What is the difference between Microsoft Defender for Endpoint Plan 1 and Plan 2?

Plan 1 includes next-generation protection (antivirus), attack surface reduction rules, and basic endpoint detection and response. Plan 2 adds full EDR, automated investigation and remediation, threat analytics, advanced hunting (180-day retention), and threat & vulnerability management. For SC-900, remember that Plan 2 is the complete solution with all advanced features.

Does Microsoft Defender for Endpoint replace Microsoft Defender Antivirus?

No. Defender for Endpoint includes Microsoft Defender Antivirus as one of its components (next-generation protection). They work together; you cannot have Defender for Endpoint without the antivirus engine. However, you can use a third-party antivirus with Defender for Endpoint, but some features like automatic remediation may be limited.

How does automated investigation work in Defender for Endpoint?

When an alert is triggered, automated investigation begins if enabled. It runs playbooks to analyze the threat scope (e.g., file reputation, process tree, network connections). It can take actions like quarantining files, killing processes, or isolating devices. The investigation has a 48-hour timeout; if no verdict is reached, it escalates to an analyst. The mode can be 'Full' (auto-remediate) or 'Semi' (require approval for certain actions).

What platforms does Defender for Endpoint support?

Defender for Endpoint supports Windows 7 SP1, 8.1, 10, 11, Windows Server 2008 R2 SP1 and later, macOS (10.15 Catalina and later), Linux (Ubuntu, RHEL, CentOS, etc.), iOS, and Android. However, not all features are available on all platforms. For example, ASR rules are Windows-only, and advanced hunting tables for macOS/Linux are limited.

What is the 'Microsoft 365 Defender' portal?

The Microsoft 365 Defender portal (https://security.microsoft.com) is the unified security operations center for all Microsoft Defender products: Defender for Endpoint, Defender for Office 365, Defender for Identity, and Defender for Cloud Apps. It provides a single view of incidents, alerts, and advanced hunting across the entire organization.
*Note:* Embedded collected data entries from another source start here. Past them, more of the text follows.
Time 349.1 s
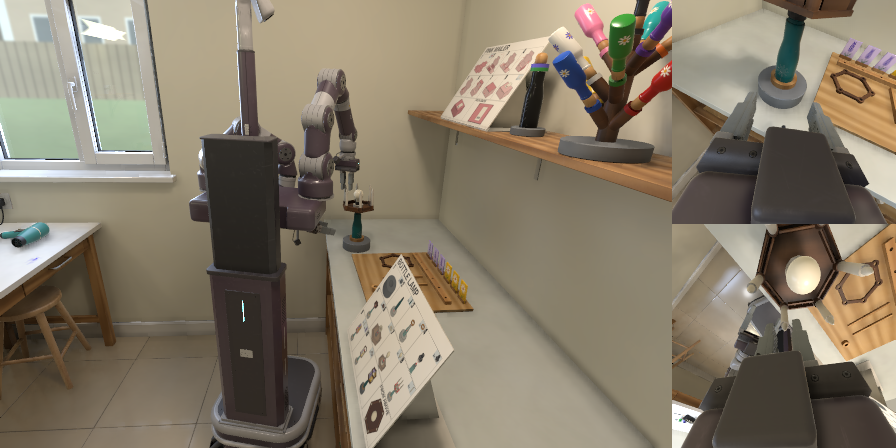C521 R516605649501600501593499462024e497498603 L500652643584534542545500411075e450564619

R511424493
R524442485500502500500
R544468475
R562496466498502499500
How does Defender for Endpoint integrate with Microsoft Sentinel?

Defender for Endpoint can send alerts to Microsoft Sentinel via the 'Microsoft Defender XDR' connector. This allows security teams to correlate endpoint alerts with other data sources (e.g., firewall logs, Azure AD logs) in Sentinel for advanced SIEM capabilities. Sentinel can also trigger automated responses using playbooks.

What is the purpose of attack surface reduction (ASR) rules?
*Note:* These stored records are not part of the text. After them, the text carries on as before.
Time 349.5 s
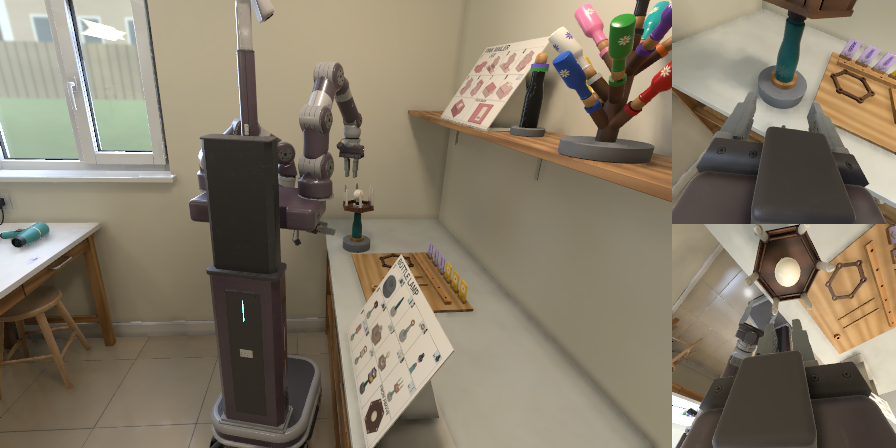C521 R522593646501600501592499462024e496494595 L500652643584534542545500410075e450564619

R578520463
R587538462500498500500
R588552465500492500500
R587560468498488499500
ASR rules are designed to block common attack techniques used by malware, such as Office apps creating child processes, scripting engines executing downloaded content, or USB devices running suspicious code. They reduce the attack surface by preventing these behaviors. Rules can be set to 'Audit' (log only), 'Block' (prevent), or 'Warn' (prompt user). Default is audit for many rules.